See the array and triangle A198632 for the general case for the graph P_N (there N is n and the length is l=2*k).

Apparently, for n > 2, the same as A072337. - Ralf Stephan, Feb 01 2004

a(n) is the number of prime period-n periodic orbits of Arnold's cat map. - Bruce Boghosian, Apr 26 2009

From Petros Hadjicostas, Nov 17 2017: (Start)

A first proof of the g.f., given below, can be obtained using the first of Vladeta Jovovic's formulae. If b(n) = A004146(n), then B(x) = Sum_{n >= 1} b(n)*x^n = x*(1 + x)/((1 - x)*(1 - 3*x + x^2)) (see the documentation for sequence A004146). From Jovovich's first formula, A(x) = Sum_{n >= 1} a(n)*x^n = Sum_{n >= 1} (1/n)*Sum_{d | n} mu(d)*b(n/d)*x^n. Letting m = n/d, we get A(x) = Sum_{d >= 1} (mu(d)/d)*Sum_{m >= 1} b(m)*(x^d)^m/m = Sum_{d >= 1} (mu(d)/d)*f(x^d), where f(y) = Sum_{m >= 1} b(m)*y^m/m = int(B(w)/w, w = 0..y) = int((1 + w)/((1 - w)*(1 - 3*w + w^2)), w = 0..y) = log((1 - y)^2/(1 - 3*y + y^2)) for |y| < (3 - sqrt(5))/2.

A second proof of the g.f. can be obtained using C. G. Bower's definition of the CHK transform of a sequence (e(n): n>=1) with g.f. E(x) (see the links below). If (c_k(n): n >= 1) = CHK_k(e(n): n >= 1), then (c_k(n): n >= 1) = (1/k)*(MOEBIUS*AIK)k (e_n: n >= 1) = (1/k)*Sum{d | gcd(n,k)} mu(d)*AIK_{k/d}(e(n/d): n multiple of d), where the * between MOEBIUS and AIK denotes Dirichlet convolution and (d_k(n): n >= 1) = AIK_k(e(n): n >= 1) has g.f. E(x)^k. (There is a typo in the given definition of CHK in the link.)

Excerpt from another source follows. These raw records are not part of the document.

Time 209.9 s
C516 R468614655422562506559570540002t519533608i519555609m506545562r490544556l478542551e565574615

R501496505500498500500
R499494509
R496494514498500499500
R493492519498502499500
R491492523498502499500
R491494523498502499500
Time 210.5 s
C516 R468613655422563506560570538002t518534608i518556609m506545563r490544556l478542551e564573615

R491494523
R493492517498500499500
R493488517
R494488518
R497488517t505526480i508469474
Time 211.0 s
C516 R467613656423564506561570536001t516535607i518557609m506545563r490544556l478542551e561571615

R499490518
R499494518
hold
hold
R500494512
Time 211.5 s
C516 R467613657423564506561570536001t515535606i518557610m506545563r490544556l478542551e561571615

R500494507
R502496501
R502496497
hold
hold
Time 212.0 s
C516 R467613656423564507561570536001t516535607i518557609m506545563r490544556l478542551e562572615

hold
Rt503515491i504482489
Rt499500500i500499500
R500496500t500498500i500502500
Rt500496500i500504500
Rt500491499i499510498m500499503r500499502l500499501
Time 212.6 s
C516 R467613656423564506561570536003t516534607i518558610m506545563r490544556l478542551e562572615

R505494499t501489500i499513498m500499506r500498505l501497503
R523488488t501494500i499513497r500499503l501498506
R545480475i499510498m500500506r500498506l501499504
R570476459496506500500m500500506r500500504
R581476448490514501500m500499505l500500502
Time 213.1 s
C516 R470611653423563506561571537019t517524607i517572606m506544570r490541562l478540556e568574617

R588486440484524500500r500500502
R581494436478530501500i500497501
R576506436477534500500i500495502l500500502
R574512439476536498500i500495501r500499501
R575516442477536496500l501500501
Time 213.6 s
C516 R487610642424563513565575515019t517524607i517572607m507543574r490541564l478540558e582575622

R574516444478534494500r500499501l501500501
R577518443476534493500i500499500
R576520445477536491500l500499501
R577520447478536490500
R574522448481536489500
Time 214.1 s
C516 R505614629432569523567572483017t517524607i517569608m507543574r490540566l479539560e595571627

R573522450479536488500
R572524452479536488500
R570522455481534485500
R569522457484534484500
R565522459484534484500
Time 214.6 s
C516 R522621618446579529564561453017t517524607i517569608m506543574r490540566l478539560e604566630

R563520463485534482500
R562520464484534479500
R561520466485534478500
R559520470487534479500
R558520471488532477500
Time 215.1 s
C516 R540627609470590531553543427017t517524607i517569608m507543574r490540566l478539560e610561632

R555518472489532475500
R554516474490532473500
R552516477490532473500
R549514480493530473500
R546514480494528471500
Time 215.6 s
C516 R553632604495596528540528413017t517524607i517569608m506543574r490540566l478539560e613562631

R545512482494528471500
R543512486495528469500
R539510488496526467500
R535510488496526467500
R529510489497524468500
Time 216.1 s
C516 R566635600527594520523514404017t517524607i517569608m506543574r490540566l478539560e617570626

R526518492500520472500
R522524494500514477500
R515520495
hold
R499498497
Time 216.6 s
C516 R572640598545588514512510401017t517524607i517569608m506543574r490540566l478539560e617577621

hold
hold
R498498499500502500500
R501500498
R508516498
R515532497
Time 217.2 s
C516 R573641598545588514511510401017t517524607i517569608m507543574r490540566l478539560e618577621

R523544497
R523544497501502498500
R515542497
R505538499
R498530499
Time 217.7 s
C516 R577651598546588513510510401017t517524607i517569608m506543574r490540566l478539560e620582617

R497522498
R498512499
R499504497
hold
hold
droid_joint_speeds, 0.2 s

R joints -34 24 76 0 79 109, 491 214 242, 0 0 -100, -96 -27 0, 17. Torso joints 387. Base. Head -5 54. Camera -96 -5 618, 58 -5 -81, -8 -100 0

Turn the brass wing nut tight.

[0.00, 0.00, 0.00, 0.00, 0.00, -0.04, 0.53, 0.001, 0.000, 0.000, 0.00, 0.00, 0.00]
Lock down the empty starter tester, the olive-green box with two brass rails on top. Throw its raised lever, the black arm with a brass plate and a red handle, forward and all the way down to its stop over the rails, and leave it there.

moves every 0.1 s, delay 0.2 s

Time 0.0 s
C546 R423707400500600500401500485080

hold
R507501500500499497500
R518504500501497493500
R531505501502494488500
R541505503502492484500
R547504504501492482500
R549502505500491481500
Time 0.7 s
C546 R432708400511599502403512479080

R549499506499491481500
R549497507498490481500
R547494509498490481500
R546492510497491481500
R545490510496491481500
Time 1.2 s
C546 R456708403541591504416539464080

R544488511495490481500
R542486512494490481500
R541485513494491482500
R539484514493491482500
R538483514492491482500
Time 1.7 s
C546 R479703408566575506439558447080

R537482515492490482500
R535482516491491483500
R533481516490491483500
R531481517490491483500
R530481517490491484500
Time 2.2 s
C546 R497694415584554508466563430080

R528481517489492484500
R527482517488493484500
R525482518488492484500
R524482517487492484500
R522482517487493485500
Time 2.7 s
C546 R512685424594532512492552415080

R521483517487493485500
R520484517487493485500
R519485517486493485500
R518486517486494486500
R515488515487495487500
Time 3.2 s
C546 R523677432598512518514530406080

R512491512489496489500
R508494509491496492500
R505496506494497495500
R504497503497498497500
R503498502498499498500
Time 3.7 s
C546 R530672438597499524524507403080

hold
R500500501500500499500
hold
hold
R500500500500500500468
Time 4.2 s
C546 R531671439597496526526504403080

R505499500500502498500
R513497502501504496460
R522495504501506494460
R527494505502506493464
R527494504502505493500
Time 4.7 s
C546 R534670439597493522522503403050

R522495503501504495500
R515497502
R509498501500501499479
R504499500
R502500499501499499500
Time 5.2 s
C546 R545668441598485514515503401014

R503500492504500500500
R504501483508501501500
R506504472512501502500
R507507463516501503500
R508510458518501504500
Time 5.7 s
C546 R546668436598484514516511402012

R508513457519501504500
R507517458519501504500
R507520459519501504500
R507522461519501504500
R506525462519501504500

If C(x) is the g.f. of CHK(e(n): n >= 1) = Sum_{k = 1..n} CHK_k(e(n): n >= 1), then C(x) = Sum_{n>=1} Sum_{k = 1..n} c_k(n)*x^n = Sum_{k >= 1} (1/k) Sum_{n >= k} Sum_{d | gcd(n,k)} mu(d)*d_{k/d}(n/d)*x^n. Letting m = n/d and s = k/d and using the fact that E(0) = 0, we get C(x) = Sum_{d >= 1} (mu(d)/d)*Sum_{s >= 1} (1/s)*Sum_{m >= s} d_s(m)*(x^d)^m = Sum_{d >= 1} (mu(d)/d)*Sum_{s >= 1} E(x^d)^s. Thus, C(x) = -Sum_{d >= 1} (mu(d)/d)*log(1 - E(x^d)).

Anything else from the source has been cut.